Dans les sociétés du XXe siècle, les lois seront certainement à peu près les mêmes que les lois actuelles, et quelle que soit l'idée morale du plus grand nombre, la criminalité ne changera guère. Les statistiques nous apprennent que cette criminalité, dès que les chiffres portent sur un grand pays, ne varie guère d'une année à l'autre, et que l'ensemble de la moralité, se traduisant tant bien que mal par la pénalité, varie moins qu'on peut le croire à priori. Il est même curieux de noter que cette criminalité, si fantasque en apparence est en réalité un phénomène social extrèrnement stable, plus stable même que la mortalité.
Il est vrai que criminalité ne veut pas tout dire et que, en dehors des condamnations rendues par les tribunaux pour des délits ou des crimes, il y a l'ensemble des mœurs qui peut être plus ou moins conforme à tel idéal qu'on s'est figuré. Eh bien, nous l'avouons, il ne faut pas avoir grand espoir dans le siècle qui viendra. Les hommes auront les mêmes passions, et ces passions seront peut-être moins efficacement combattues. La cupidité et l'égoïsme feront des progrès, si tant est qu'il y en ait encore à faire et les liens de la famille iront en se relâchant, à mesure que les liens sociaux seront plus forts.

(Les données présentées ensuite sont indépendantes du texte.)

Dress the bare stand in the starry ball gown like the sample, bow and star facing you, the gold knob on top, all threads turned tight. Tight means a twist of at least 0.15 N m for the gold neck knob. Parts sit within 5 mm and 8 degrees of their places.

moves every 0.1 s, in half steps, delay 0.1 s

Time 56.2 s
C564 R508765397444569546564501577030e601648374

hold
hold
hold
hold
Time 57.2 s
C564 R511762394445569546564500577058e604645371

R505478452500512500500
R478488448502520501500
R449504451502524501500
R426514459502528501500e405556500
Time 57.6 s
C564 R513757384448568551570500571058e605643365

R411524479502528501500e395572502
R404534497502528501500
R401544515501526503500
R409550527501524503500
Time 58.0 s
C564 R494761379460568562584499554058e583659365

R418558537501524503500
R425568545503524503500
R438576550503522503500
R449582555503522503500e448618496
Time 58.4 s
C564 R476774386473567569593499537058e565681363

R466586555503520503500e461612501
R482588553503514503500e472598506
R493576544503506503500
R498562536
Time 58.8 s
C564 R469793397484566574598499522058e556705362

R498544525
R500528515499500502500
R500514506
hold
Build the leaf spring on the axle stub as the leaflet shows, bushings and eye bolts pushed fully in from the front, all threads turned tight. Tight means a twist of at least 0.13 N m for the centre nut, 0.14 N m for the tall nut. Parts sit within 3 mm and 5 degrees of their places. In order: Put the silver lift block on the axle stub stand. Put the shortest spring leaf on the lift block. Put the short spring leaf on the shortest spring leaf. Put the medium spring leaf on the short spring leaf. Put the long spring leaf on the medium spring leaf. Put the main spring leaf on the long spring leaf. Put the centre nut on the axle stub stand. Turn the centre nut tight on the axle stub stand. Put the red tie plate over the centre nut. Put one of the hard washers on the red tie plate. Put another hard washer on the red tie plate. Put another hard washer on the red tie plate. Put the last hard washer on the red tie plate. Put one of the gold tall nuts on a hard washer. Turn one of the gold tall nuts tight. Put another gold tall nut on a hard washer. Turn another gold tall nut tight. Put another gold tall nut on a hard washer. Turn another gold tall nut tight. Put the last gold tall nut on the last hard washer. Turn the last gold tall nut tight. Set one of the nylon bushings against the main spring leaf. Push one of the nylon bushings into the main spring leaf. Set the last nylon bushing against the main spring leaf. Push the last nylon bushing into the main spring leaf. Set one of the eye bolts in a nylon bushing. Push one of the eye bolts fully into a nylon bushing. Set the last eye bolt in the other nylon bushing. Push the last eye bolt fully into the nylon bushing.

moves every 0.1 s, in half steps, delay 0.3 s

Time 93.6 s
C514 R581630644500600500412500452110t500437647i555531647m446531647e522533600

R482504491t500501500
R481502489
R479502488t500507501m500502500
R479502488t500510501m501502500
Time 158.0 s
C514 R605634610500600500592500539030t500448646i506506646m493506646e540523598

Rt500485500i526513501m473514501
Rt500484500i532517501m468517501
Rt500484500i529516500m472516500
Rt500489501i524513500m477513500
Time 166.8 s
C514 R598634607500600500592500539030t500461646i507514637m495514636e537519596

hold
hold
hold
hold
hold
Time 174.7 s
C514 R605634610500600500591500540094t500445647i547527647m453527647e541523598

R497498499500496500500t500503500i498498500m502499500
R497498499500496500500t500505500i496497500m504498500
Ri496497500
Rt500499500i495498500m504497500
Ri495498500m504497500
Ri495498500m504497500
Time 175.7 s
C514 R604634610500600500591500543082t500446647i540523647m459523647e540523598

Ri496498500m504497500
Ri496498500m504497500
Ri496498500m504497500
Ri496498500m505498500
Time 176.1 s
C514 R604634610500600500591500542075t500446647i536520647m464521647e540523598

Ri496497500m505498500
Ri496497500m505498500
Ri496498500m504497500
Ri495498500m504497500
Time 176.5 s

C'est là, il faut bien le reconnaître, un des points noirs de l'avenir. Une société telle que la société future, que nous supposons, où l'argent et le travail seront la base de tout, pourra-t-elle subsister longtemps ? Cela est possible ; mais nous n'avons pas à nous inquiéter de ce lointain avenir; ce sera aux XXIe et XXIIe siècles à chercher cet accord. D'ici là, si les travailleurs savent s'organiser entre eux, ils pourront continuer l'existence sociale que nous menons aujourd'hui, de manière à développer leur bien-être. S'ils sont sages, prévoyants, ce qu'il faut espérer, ils comprendront que le développement du bien-être futur suppose des idées morales, ou plutôt une grande idée morale, le sacrifice de l'individu à la chose publique. Ce n'est que par l'éducation (l'école et le livre) et par de bonnes lois qu'on pourra faire pénétrer cette idée dominanttrice dans les masses populaires ( Le rôle de la femme, malgré les prédications passionnées de quelques esprits généreux, sera toujours limité au foyer domestique. Par exception, il y a aujourd'hui des femmes médecins, auteurs, peintres. Ces exceptions seront plus nombreuses, soit ; mais, même en Amérique, la femme sera surtout mère de famille et gardienne du foyer domestique. Quant à prédire l'étendue de ses droits politique cela est peu important, et d'ailleurs toute présomption serait teméraire.).